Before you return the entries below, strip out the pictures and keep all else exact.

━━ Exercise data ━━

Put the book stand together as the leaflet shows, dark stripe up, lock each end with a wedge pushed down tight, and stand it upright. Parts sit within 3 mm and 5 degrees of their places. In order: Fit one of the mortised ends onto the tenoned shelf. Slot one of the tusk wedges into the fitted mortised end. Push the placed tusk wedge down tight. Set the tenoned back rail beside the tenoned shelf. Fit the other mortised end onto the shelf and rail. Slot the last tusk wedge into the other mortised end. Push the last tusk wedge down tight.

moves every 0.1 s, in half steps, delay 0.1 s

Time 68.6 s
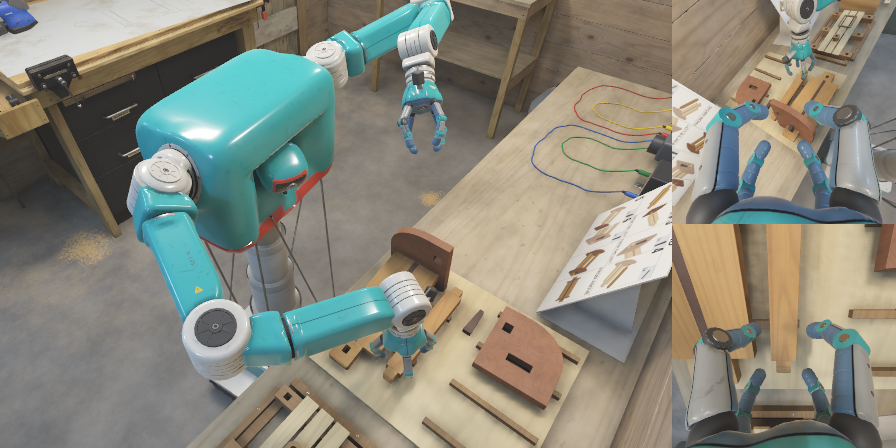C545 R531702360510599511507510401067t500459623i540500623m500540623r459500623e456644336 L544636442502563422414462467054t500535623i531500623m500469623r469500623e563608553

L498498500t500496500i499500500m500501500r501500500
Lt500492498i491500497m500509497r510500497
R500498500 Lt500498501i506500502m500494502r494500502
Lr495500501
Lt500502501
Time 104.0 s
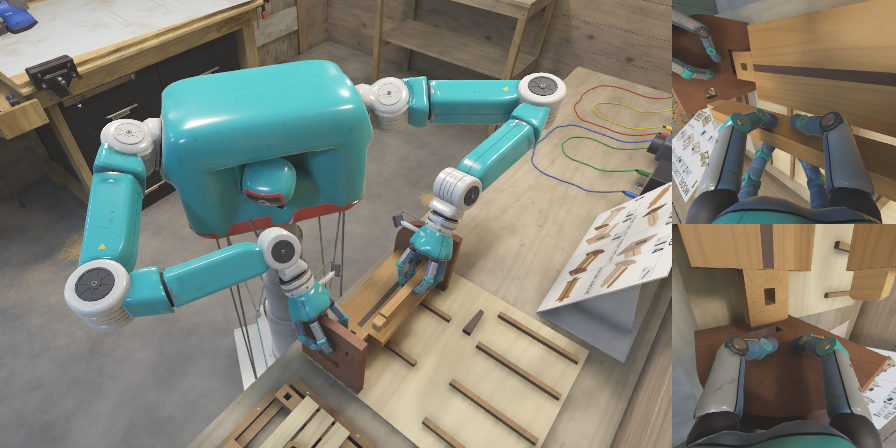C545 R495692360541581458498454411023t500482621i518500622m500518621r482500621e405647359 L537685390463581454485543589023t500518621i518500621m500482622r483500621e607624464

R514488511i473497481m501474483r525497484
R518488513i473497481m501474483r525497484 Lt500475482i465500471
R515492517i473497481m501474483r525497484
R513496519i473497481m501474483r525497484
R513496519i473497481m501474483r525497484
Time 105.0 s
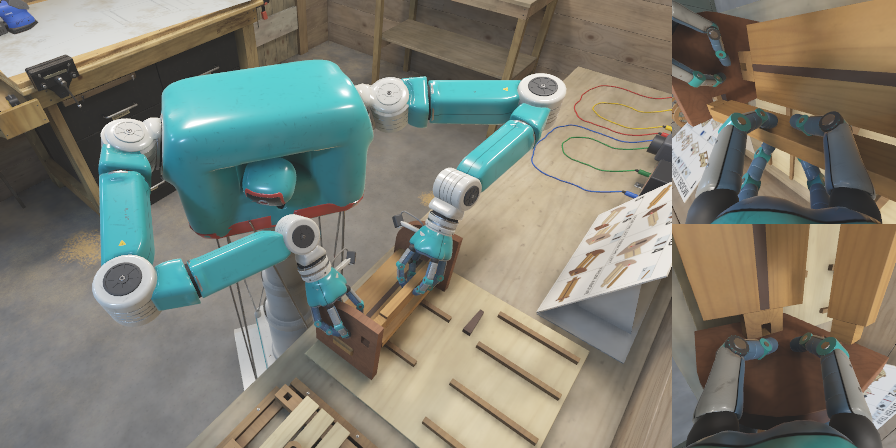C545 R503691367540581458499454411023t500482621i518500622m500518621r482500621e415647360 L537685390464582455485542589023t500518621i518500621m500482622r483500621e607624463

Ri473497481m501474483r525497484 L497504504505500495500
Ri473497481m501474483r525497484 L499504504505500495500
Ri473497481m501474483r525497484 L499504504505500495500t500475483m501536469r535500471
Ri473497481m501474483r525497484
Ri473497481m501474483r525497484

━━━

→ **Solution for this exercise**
Put the book stand together as the leaflet shows, dark stripe up, lock each end with a wedge pushed down tight, and stand it upright. Parts sit within 3 mm and 5 degrees of their places. In order: Fit one of the mortised ends onto the tenoned shelf. Slot one of the tusk wedges into the fitted mortised end. Push the placed tusk wedge down tight. Set the tenoned back rail beside the tenoned shelf. Fit the other mortised end onto the shelf and rail. Slot the last tusk wedge into the other mortised end. Push the last tusk wedge down tight.

moves every 0.1 s, in half steps, delay 0.1 s

Time 68.6 s
C545 R531702360510599511507510401067t500459623i540500623m500540623r459500623e456644336 L544636442502563422414462467054t500535623i531500623m500469623r469500623e563608553

L498498500t500496500i499500500m500501500r501500500
Lt500492498i491500497m500509497r510500497
R500498500 Lt500498501i506500502m500494502r494500502
Lr495500501
Lt500502501
Time 104.0 s
C545 R495692360541581458498454411023t500482621i518500622m500518621r482500621e405647359 L537685390463581454485543589023t500518621i518500621m500482622r483500621e607624464

R514488511i473497481m501474483r525497484
R518488513i473497481m501474483r525497484 Lt500475482i465500471
R515492517i473497481m501474483r525497484
R513496519i473497481m501474483r525497484
R513496519i473497481m501474483r525497484
Time 105.0 s
C545 R503691367540581458499454411023t500482621i518500622m500518621r482500621e415647360 L537685390464582455485542589023t500518621i518500621m500482622r483500621e607624463

Ri473497481m501474483r525497484 L497504504505500495500
Ri473497481m501474483r525497484 L499504504505500495500
Ri473497481m501474483r525497484 L499504504505500495500t500475483m501536469r535500471
Ri473497481m501474483r525497484
Ri473497481m501474483r525497484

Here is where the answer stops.